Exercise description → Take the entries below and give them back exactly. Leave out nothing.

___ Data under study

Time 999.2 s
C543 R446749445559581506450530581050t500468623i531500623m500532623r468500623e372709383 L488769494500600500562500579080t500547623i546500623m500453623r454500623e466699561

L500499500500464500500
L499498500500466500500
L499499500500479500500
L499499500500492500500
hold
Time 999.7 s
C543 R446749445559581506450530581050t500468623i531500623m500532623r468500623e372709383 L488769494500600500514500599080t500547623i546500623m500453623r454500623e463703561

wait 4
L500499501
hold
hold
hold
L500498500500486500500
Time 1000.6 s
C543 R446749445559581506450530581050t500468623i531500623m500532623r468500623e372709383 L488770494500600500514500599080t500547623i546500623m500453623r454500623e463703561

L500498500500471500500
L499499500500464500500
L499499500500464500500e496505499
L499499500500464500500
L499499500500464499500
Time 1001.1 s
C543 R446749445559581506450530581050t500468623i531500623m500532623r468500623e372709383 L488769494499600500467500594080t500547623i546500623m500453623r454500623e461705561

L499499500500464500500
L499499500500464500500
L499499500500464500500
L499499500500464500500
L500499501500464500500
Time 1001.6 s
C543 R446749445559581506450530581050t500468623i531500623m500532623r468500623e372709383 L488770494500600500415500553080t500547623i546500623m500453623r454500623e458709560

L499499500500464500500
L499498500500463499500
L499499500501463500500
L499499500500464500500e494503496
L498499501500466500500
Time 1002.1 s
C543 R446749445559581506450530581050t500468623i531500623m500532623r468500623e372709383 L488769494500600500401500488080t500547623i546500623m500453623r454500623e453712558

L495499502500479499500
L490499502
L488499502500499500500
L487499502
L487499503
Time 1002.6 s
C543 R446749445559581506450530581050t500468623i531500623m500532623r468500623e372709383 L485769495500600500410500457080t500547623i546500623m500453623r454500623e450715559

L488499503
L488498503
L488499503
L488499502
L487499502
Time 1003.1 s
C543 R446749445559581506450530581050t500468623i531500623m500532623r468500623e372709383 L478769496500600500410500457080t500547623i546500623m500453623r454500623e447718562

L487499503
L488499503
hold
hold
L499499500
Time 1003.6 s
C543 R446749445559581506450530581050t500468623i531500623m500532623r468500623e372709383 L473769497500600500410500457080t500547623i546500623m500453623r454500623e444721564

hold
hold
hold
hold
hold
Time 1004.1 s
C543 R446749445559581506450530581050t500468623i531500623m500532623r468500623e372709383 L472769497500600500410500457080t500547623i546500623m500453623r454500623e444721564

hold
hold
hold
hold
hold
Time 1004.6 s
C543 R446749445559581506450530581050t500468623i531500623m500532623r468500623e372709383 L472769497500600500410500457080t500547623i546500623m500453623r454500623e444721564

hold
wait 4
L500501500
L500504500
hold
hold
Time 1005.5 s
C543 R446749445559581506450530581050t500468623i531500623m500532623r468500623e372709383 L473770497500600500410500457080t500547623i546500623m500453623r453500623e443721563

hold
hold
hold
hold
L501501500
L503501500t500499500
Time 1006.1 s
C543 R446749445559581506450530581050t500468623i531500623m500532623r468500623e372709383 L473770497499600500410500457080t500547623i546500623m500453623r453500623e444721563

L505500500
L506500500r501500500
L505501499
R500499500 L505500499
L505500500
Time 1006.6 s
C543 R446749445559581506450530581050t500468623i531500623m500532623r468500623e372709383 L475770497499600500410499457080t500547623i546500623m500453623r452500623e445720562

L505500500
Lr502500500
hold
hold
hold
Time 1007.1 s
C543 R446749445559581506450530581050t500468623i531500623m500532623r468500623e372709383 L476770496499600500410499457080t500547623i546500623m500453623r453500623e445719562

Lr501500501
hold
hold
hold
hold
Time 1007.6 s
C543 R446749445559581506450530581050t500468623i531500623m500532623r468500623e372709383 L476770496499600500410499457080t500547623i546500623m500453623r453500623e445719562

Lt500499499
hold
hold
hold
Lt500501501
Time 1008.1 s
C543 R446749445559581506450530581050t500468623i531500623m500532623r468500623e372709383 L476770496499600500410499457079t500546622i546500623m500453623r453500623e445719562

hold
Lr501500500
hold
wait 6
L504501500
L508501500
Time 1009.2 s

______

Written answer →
Time 999.2 s
C543 R446749445559581506450530581050t500468623i531500623m500532623r468500623e372709383 L488769494500600500562500579080t500547623i546500623m500453623r454500623e466699561

L500499500500464500500
L499498500500466500500
L499499500500479500500
L499499500500492500500
hold
Time 999.7 s
C543 R446749445559581506450530581050t500468623i531500623m500532623r468500623e372709383 L488769494500600500514500599080t500547623i546500623m500453623r454500623e463703561

wait 4
L500499501
hold
hold
hold
L500498500500486500500
Time 1000.6 s
C543 R446749445559581506450530581050t500468623i531500623m500532623r468500623e372709383 L488770494500600500514500599080t500547623i546500623m500453623r454500623e463703561

L500498500500471500500
L499499500500464500500
L499499500500464500500e496505499
L499499500500464500500
L499499500500464499500
Time 1001.1 s
C543 R446749445559581506450530581050t500468623i531500623m500532623r468500623e372709383 L488769494499600500467500594080t500547623i546500623m500453623r454500623e461705561

L499499500500464500500
L499499500500464500500
L499499500500464500500
L499499500500464500500
L500499501500464500500
Time 1001.6 s
C543 R446749445559581506450530581050t500468623i531500623m500532623r468500623e372709383 L488770494500600500415500553080t500547623i546500623m500453623r454500623e458709560

L499499500500464500500
L499498500500463499500
L499499500501463500500
L499499500500464500500e494503496
L498499501500466500500
Time 1002.1 s
C543 R446749445559581506450530581050t500468623i531500623m500532623r468500623e372709383 L488769494500600500401500488080t500547623i546500623m500453623r454500623e453712558

L495499502500479499500
L490499502
L488499502500499500500
L487499502
L487499503
Time 1002.6 s
C543 R446749445559581506450530581050t500468623i531500623m500532623r468500623e372709383 L485769495500600500410500457080t500547623i546500623m500453623r454500623e450715559

L488499503
L488498503
L488499503
L488499502
L487499502
Time 1003.1 s
C543 R446749445559581506450530581050t500468623i531500623m500532623r468500623e372709383 L478769496500600500410500457080t500547623i546500623m500453623r454500623e447718562

L487499503
L488499503
hold
hold
L499499500
Time 1003.6 s
C543 R446749445559581506450530581050t500468623i531500623m500532623r468500623e372709383 L473769497500600500410500457080t500547623i546500623m500453623r454500623e444721564

hold
hold
hold
hold
hold
Time 1004.1 s
C543 R446749445559581506450530581050t500468623i531500623m500532623r468500623e372709383 L472769497500600500410500457080t500547623i546500623m500453623r454500623e444721564

hold
hold
hold
hold
hold
Time 1004.6 s
C543 R446749445559581506450530581050t500468623i531500623m500532623r468500623e372709383 L472769497500600500410500457080t500547623i546500623m500453623r454500623e444721564

hold
wait 4
L500501500
L500504500
hold
hold
Time 1005.5 s
C543 R446749445559581506450530581050t500468623i531500623m500532623r468500623e372709383 L473770497500600500410500457080t500547623i546500623m500453623r453500623e443721563

hold
hold
hold
hold
L501501500
L503501500t500499500
Time 1006.1 s
C543 R446749445559581506450530581050t500468623i531500623m500532623r468500623e372709383 L473770497499600500410500457080t500547623i546500623m500453623r453500623e444721563

L505500500
L506500500r501500500
L505501499
R500499500 L505500499
L505500500
Time 1006.6 s
C543 R446749445559581506450530581050t500468623i531500623m500532623r468500623e372709383 L475770497499600500410499457080t500547623i546500623m500453623r452500623e445720562

L505500500
Lr502500500
hold
hold
hold
Time 1007.1 s
C543 R446749445559581506450530581050t500468623i531500623m500532623r468500623e372709383 L476770496499600500410499457080t500547623i546500623m500453623r453500623e445719562

Lr501500501
hold
hold
hold
hold
Time 1007.6 s
C543 R446749445559581506450530581050t500468623i531500623m500532623r468500623e372709383 L476770496499600500410499457080t500547623i546500623m500453623r453500623e445719562

Lt500499499
hold
hold
hold
Lt500501501
Time 1008.1 s
C543 R446749445559581506450530581050t500468623i531500623m500532623r468500623e372709383 L476770496499600500410499457079t500546622i546500623m500453623r453500623e445719562

hold
Lr501500500
hold
wait 6
L504501500
L508501500
Time 1009.2 s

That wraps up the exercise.